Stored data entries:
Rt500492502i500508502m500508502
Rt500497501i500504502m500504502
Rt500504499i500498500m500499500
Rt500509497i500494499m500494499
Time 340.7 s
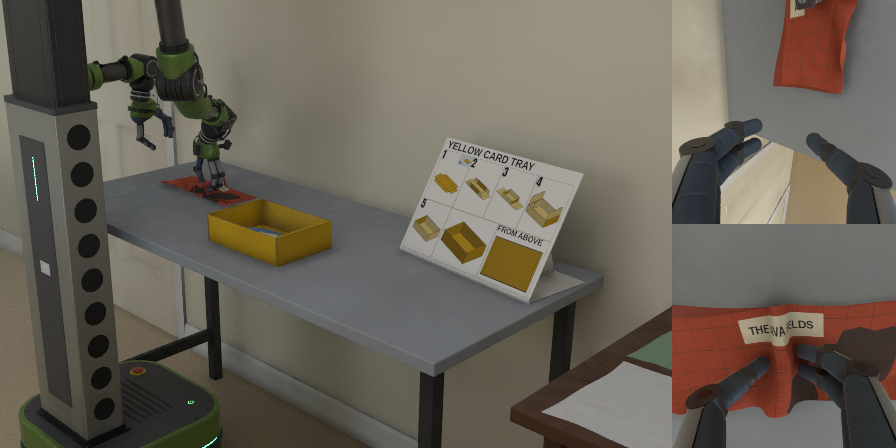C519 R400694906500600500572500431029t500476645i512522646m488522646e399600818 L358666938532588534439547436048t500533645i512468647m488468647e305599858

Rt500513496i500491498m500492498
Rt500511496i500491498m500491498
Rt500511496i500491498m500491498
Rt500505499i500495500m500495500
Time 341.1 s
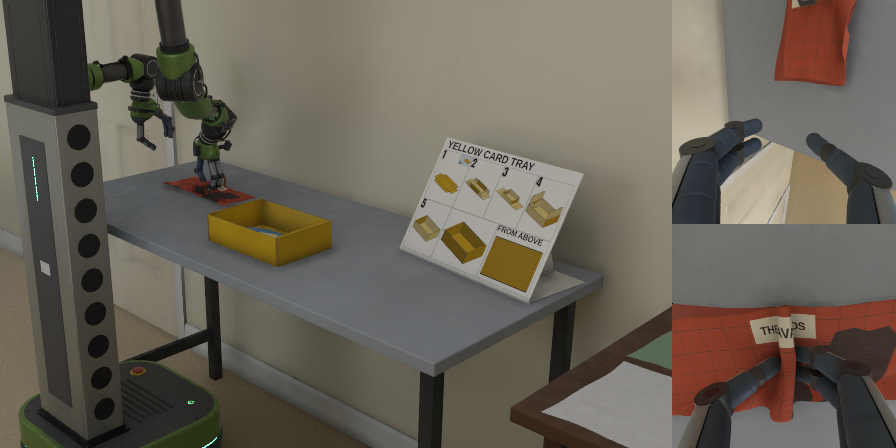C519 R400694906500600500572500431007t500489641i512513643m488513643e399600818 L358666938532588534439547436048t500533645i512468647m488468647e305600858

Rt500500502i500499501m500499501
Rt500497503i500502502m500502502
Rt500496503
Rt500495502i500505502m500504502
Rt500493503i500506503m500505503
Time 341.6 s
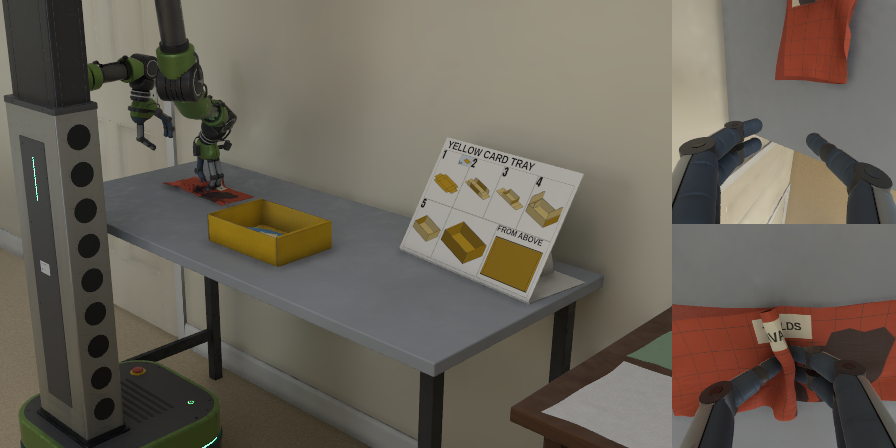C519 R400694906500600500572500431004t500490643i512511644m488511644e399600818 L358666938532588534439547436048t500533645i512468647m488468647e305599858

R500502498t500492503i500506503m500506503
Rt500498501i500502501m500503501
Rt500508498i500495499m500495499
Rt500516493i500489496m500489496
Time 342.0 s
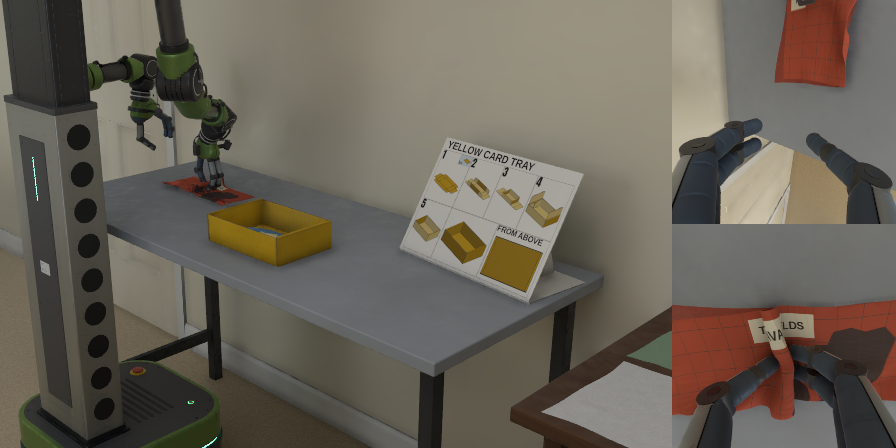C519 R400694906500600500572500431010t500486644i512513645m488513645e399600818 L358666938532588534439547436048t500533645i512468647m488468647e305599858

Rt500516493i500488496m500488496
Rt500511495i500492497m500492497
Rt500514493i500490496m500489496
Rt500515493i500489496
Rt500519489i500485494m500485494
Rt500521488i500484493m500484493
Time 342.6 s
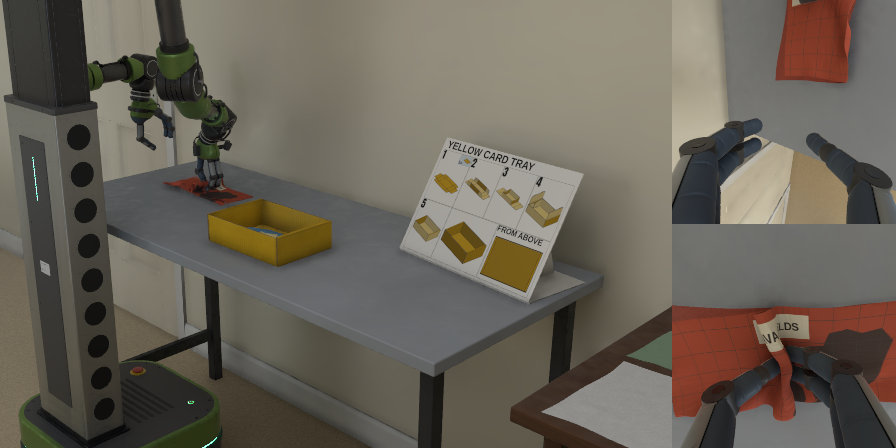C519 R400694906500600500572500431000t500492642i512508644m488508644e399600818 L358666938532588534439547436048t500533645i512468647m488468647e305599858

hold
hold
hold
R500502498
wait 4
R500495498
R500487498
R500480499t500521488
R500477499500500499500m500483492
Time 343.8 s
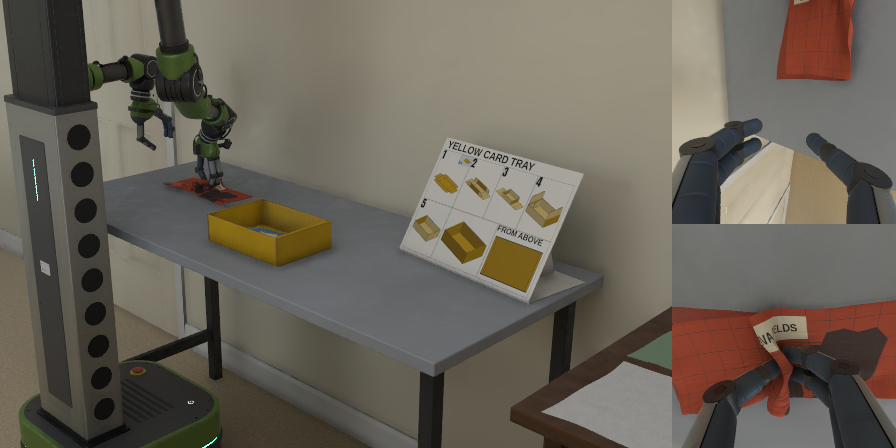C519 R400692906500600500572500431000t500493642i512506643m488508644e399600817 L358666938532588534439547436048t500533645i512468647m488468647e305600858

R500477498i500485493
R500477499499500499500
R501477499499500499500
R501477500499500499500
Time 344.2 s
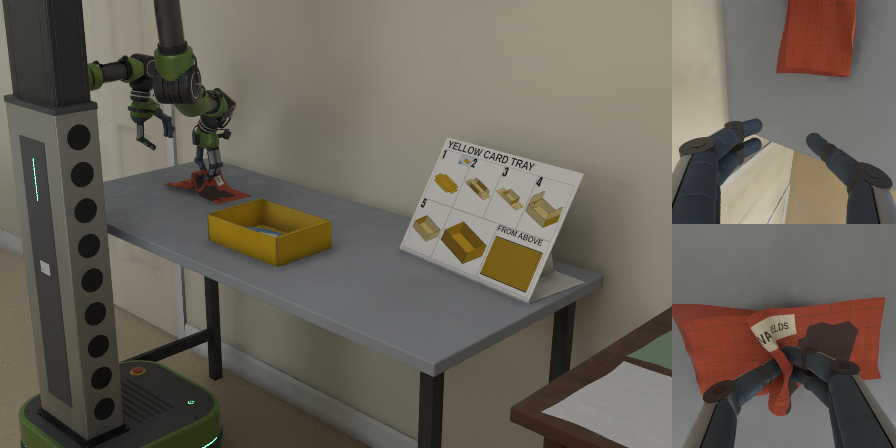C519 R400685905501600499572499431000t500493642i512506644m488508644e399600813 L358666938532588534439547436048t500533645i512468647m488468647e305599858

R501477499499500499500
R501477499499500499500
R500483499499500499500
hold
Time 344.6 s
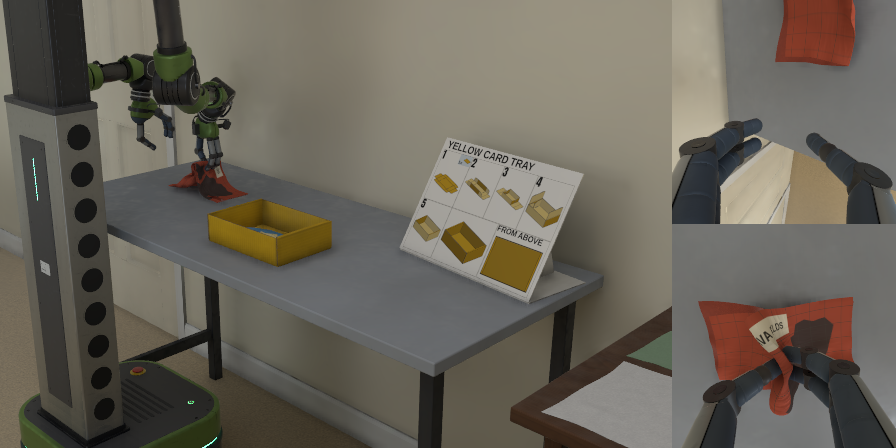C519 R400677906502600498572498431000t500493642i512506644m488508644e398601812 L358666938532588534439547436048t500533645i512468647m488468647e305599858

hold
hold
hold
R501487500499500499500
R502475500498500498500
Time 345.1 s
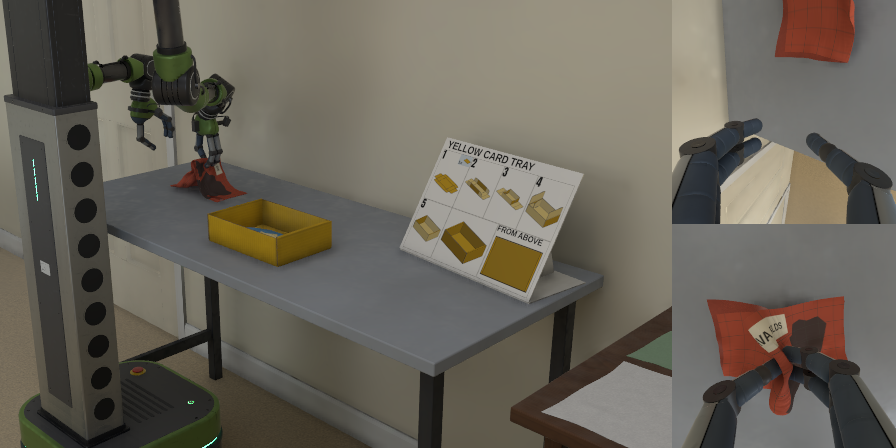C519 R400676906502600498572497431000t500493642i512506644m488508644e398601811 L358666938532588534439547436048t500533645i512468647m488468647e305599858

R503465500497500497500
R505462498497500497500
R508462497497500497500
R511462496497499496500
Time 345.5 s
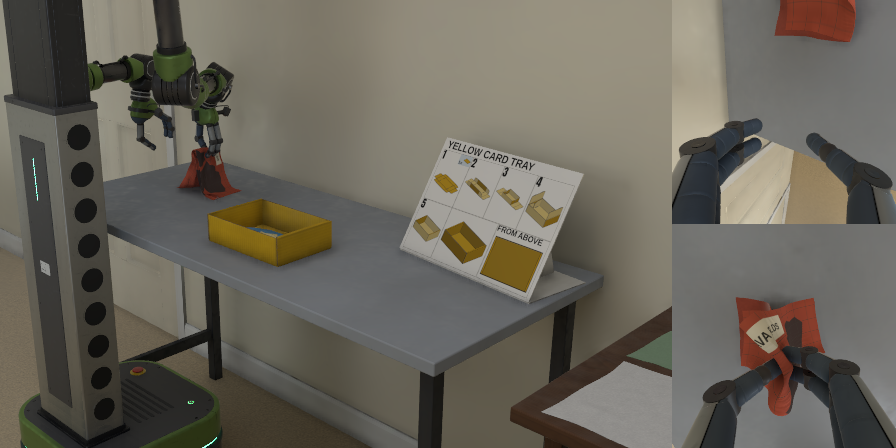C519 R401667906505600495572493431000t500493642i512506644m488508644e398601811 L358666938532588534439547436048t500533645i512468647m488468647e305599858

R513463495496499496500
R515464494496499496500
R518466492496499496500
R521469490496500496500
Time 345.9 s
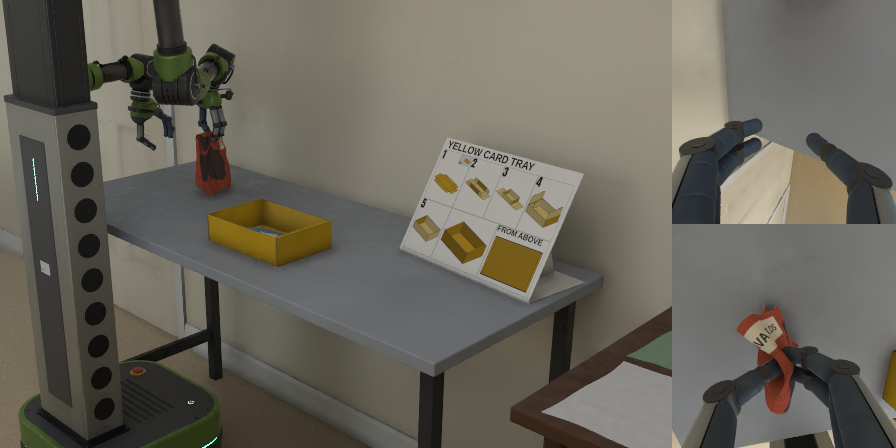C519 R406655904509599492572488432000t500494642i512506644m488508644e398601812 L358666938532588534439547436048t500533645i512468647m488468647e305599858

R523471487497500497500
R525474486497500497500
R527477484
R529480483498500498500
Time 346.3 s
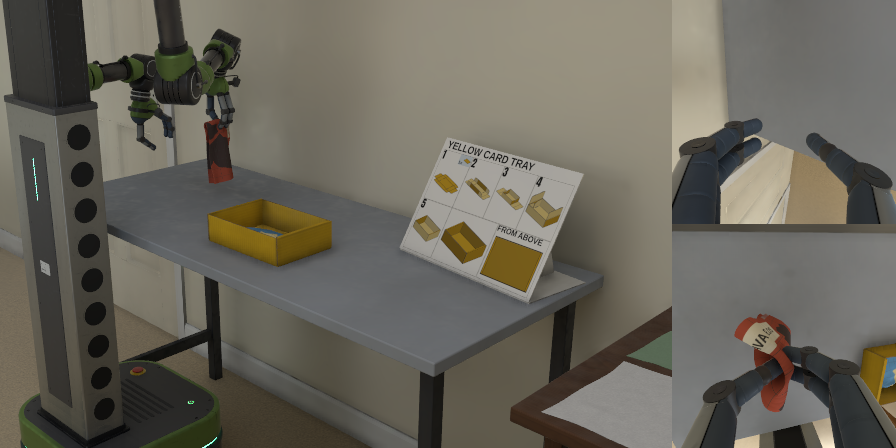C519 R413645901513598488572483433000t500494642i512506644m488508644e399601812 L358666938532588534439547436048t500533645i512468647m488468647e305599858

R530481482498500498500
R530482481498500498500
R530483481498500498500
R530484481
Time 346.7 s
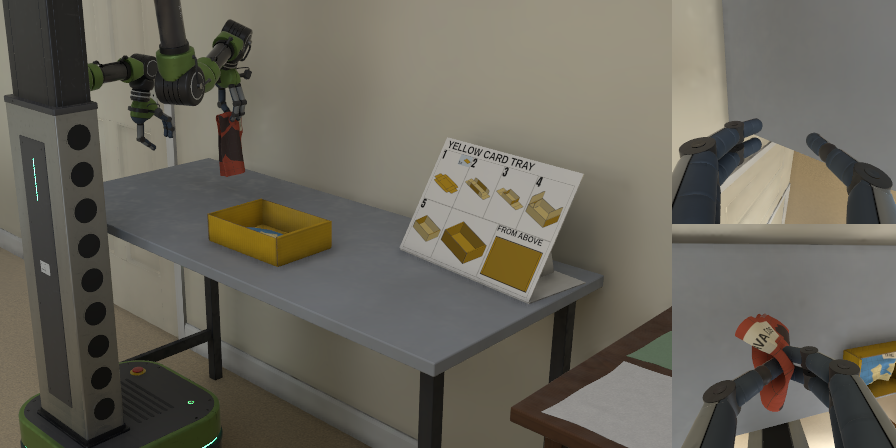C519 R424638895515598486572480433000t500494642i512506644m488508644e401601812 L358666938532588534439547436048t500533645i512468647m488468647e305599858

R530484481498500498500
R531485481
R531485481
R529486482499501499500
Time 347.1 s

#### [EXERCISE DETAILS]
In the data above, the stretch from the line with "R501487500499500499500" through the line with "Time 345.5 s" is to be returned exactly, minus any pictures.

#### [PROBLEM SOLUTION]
R501487500499500499500
R502475500498500498500
Time 345.1 s
C519 R400676906502600498572497431000t500493642i512506644m488508644e398601811 L358666938532588534439547436048t500533645i512468647m488468647e305599858

R503465500497500497500
R505462498497500497500
R508462497497500497500
R511462496497499496500
Time 345.5 s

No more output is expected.